Partitions
A partition is a set of compute nodes grouped logically based on their hardware features. The table below shows the available partitions and their properties / features in HPC2021 and AI-Research systems respectively.
For AI-Research System
Partition | Default / Max Job duration | # of nodes | cores per node | RAM(GB) per node | RAM(GB) per core | Features |
---|---|---|---|---|---|---|
debug | 4 Days | 1 | 256 | 1024 | 4 | EPYC7742 |
For HPC2021 System
Partition | Default / Max Job duration | # of nodes | cores per node | RAM(GB) per node | RAM(GB) per core | Features |
---|---|---|---|---|---|---|
intel (default) | 1 Day / 1 Week | 84 | 32 | 192 | 6 | GOLD6626R |
amd | 1 Day / 1 Week | 28 | 64 | 256 | 4 | EPYC7542 |
28 | 128 | 512 | 4 | EPYC7742 | ||
10 | 192 | 768 | 4 | EPYC9654 | ||
gpu | 1 Day / 1 Week | 4 | 32 | 384 | 12 | 4x V100 |
3 | 32 | 384 | 12 | 8x V100 | ||
l40s | 1 Day / 1 Week | 5 | 64 | 512 | 8 | 8x L40S |
15 | 48 | 512 | 10.6 | 4x L40S | ||
hugemem | 1 Day / 1 Week | 2 | 128 | 2048 | 16 | EPYC7742 + 2TB RAM |
condo_amd/c_mehpc3* | 1 Day / 1 Week | 8 | 128 | 512 | 4 | EPYC7742 |
condo_amd/c_foss_amd* | 1 Day / 1 Week | 8 | 192 | 768 | 4 | EPYC9654 |
condo_gpu/c_foss_gpu* | 1 Day / 1 Week | 2 | 64 | 1024 | 16 | 10x L40 |
* Partitions starting with “c_” are reserved for the owner of the machines. Normal user should use either “condo_amd” or “condo_gpu”. Jobs from the “condo_” partitions will be re-queued if the owners’ job have been queued for 1 hour.
Quality of Service (QoS)
Each QoS is assigned a set of limits to be applied to the job, dictating the limit in the resources and partitions that a job is entitled to request. The table below shows the available QoS in HPC2021 and their allowed partitions / resources limits.
For AI-Research System
QoS | Supported Partition(s) | Max Job Duration | Max Resources per job |
---|---|---|---|
debug (default) | debug | 4 days |
For HPC2021 System
QoS | Supported Partition(s) | Max Job Duration | Max Resources per job |
---|---|---|---|
debug | intel, amd, gpu, l40s, condo_amd | 30min | 2 nodes, 2 GPUs |
normal (default) | intel, amd, condo_amd | 1 Week | 1024 cores |
long | intel, amd, condo_amd | 2 Weeks | 1 node |
^ special | intel, amd | 1 Day | 2048 cores |
^ gpu | gpu, l40s | 1 Week | 1 node, 4 GPUs |
^ hugemem | hugemem | 1 Week | 1 node, 2TB RAM |
^ Require special approval
Users are advised to specify a suitable QoS depending on the job’s requirement.
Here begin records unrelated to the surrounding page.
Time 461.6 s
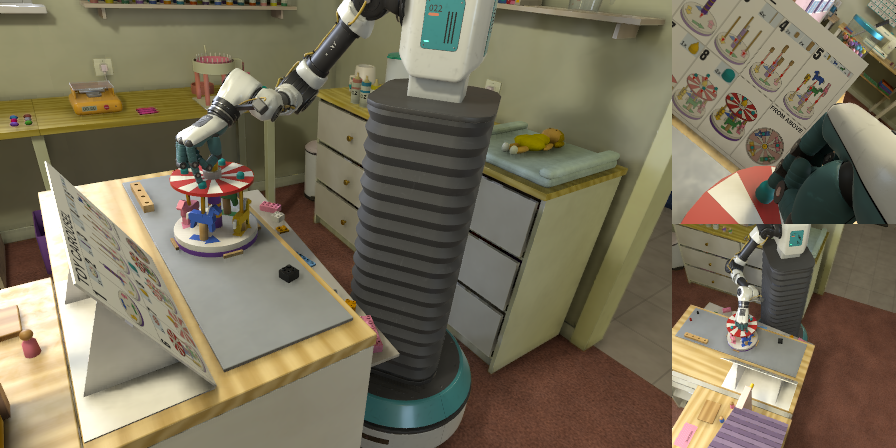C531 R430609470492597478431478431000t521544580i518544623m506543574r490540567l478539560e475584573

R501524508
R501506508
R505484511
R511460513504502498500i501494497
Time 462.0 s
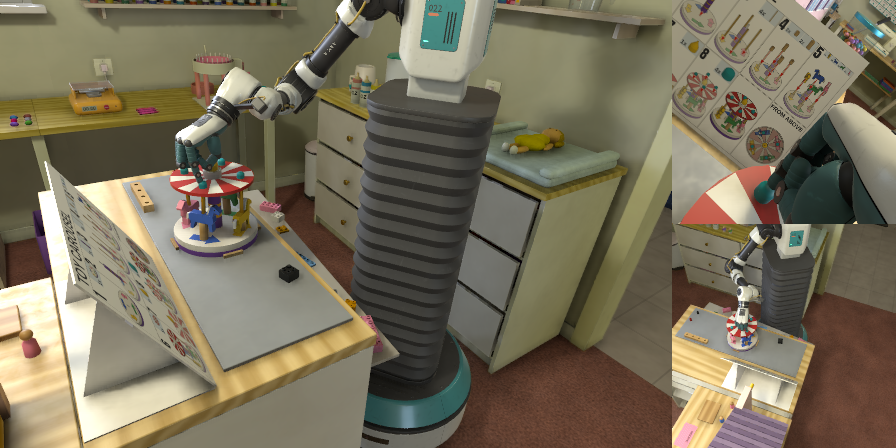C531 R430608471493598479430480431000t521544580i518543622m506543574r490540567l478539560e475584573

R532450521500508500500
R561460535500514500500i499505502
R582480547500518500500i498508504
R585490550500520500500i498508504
- For those jobs supporting parallel computing that utilizes computing resources across multiple nodes (e.g. via MPI) , then the “normal” QoS is a desirable one as the job may request for a handful of CPU cores.
- For those serial jobs or multi-threaded (OpenMP) jobs that can only be executed on a single node and it is expected to take a longer running time, then the “long” QoS is a more preferable one as the job may request for a node with a longer job duration (up to two weeks).